Location
- High Street Portsmouth, Hampshire, PO1 2JN England 50°47′30″N 1°05′59″W﻿ / ﻿50.791784°N 1.0998°W

Information
- Type: Private day school Grammar school
- Motto: Praemia Virtutis Honores
- Established: 1732; 294 years ago
- Founder: William Smith
- Chairman of the Governors: Walther Cha
- Headmaster: Andrew Fisher
- Staff: 172
- Gender: Mixed
- Age: 2 to 18
- Houses: 4
- Colours: Red Gold Black
- Publication: The Portmuthian
- School hymn: All My Hope on God is Founded
- Former pupils: Old Portmuthians
- School blog (Archived): Portsmouth Point
- Website: http://www.pgs.org.uk/

= The Portsmouth Grammar School =

The Portsmouth Grammar School (PGS) is a co-educational private day school in Portsmouth, England, located in the historic part of Portsmouth.
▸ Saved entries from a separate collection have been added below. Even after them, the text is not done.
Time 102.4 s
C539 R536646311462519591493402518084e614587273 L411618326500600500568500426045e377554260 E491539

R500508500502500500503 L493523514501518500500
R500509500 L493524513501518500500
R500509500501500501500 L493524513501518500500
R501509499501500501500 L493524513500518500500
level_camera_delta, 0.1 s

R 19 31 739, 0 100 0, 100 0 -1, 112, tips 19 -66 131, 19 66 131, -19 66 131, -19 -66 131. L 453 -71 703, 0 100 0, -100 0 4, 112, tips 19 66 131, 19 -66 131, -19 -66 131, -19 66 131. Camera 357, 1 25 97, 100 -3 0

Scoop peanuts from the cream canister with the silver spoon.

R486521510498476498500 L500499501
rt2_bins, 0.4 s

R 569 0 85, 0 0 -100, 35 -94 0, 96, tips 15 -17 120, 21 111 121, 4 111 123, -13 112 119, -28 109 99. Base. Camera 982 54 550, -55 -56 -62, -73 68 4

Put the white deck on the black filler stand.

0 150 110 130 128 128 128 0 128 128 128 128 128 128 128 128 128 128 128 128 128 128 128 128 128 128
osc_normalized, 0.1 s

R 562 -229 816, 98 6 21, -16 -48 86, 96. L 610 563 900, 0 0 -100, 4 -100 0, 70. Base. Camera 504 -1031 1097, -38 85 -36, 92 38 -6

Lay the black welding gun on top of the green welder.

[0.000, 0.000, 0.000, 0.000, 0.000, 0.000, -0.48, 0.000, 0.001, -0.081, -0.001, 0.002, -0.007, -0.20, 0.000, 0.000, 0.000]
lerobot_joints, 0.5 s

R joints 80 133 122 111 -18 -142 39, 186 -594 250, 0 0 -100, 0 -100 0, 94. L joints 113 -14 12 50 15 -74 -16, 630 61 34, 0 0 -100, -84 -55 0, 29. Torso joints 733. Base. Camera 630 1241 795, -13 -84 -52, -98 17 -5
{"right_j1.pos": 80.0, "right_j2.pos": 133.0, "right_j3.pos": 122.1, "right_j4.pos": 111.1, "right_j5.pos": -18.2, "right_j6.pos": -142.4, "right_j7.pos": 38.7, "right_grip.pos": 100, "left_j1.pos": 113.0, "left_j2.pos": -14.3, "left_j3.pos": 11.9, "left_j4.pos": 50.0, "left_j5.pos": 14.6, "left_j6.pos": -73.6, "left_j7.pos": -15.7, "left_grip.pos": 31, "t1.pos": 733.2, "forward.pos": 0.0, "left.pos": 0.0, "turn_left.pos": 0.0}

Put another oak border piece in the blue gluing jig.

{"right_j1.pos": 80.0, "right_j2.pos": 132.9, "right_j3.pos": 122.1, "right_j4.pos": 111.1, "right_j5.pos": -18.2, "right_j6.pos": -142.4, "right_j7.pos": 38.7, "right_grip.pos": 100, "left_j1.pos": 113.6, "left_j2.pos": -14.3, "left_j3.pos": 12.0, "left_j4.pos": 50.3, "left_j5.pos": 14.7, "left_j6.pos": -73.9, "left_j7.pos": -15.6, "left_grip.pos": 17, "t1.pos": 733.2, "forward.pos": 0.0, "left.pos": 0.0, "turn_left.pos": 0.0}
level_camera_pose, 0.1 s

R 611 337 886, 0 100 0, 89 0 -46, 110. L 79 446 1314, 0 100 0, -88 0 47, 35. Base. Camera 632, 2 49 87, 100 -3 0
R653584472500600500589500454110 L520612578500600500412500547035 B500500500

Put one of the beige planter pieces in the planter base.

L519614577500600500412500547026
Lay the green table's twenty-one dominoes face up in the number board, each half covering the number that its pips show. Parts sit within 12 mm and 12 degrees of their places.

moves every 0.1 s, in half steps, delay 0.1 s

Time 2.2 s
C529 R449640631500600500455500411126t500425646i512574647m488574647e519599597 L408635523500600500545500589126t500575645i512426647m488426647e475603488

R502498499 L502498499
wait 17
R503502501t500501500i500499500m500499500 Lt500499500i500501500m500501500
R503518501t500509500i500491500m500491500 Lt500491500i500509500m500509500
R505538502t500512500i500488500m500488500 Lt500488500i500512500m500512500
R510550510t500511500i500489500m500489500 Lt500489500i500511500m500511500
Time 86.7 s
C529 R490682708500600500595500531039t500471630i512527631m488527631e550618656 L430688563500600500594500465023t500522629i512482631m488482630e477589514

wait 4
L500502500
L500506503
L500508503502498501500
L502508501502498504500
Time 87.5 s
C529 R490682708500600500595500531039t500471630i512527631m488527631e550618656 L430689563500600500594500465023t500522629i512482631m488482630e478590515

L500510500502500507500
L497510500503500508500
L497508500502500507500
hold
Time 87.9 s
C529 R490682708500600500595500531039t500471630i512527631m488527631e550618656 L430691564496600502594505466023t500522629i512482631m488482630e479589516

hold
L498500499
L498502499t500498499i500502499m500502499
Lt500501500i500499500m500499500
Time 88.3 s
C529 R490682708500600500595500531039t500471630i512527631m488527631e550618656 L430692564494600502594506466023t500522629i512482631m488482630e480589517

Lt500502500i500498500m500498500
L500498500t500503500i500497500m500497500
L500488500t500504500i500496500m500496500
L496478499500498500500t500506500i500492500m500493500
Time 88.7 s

It was founded in 1732 as a boys' school, and is located on Portsmouth High Street.

==History==
In 1732, William Smith, a former Mayor of Portsmouth and previously the garrison physician, died and left his estate to Christ Church, Oxford. His will contained instructions to build a new school in Portsmouth and thus, The Portsmouth Grammar School was founded. The will of the founder is reflected to this day in that two Governors continue to be nominated by Christ Church. The school also retains its naval links, with the Second Sea Lord nominating one further Governor. In 1926, the school moved from its Victorian premises to Cambridge Barracks. The school was hit by bombs during the Second World War.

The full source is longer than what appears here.